In the last decade, the continuous increase in the volume of scientific data has forced a shift in the data analysis approach, leading to the development of a multitude of data analytics platforms and systems capable of handling this data deluge. All these innovations have propelled the community towards the definition of novel virtual environments for efficiently dealing with complex scientific experiments, while abstracting from the underlying infrastructure complexity.
In this context, the ENES Climate Analytics Service (ECAS) aims to enable scientists to perform data analysis experiments over large multi-dimensional data volumes providing a workflow-oriented, PID-supported, server-side and distributed computing approach. Two instances of ECAS are respectively running at CMCC and DKRZ in the scope of the European Open Science Cloud (EOSC) platform, under the EU H2020 EOSC-Hub project. ECAS builds on top of the Ophidia High Performance Data Analytics framework, which has been integrated with AAI solutions (e.g. EGI Check-in, IAM), data access and sharing services (e.g., EGI DataHub, EUDAT B2DROP/B2SHARE), along with the EGI federated cloud infrastructure.
The ECASLab virtual environment, based upon ECAS and the JupyterHub service, aims to provide a user-friendly data analytics environment to support scientists in their daily research activities, particularly in the climate change domain, by integrating analysis tools with scientific datasets (e.g., from the ESGF data archive) and computing resources (i.e., Cloud and HPC-based).

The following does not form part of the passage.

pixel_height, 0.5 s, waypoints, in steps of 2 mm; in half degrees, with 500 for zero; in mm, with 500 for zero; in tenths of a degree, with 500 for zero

ECAS is one of the platform configurations made available to users from the EGI Applications on Demand (AoD) service. Thanks to the integration into the Elastic Cloud Compute Cluster (EC3) platform, operated by UPV, researchers can very easily deploy and configure a full ECAS environment on the EGI FedCloud. The EC3 service not only takes care of managing the setup and contextualization of the entire ECAS cluster, but also manages the elasticity of the environment by scaling up/down the cluster size on the cloud resources based on the current workload. This integration will effectively support scientists and help advance their research by exploiting a custom ready-to-use environment without the burden of the platform setup. With respect to security and data access, a stronger integration with EGI services will be part of the future work to provide an even smoother experience to ECAS users.
This talk will present the ECAS environment and the integration activities performed in the context of EOSC-Hub, with a special focus on the integration with the EGI federated cloud infrastructure.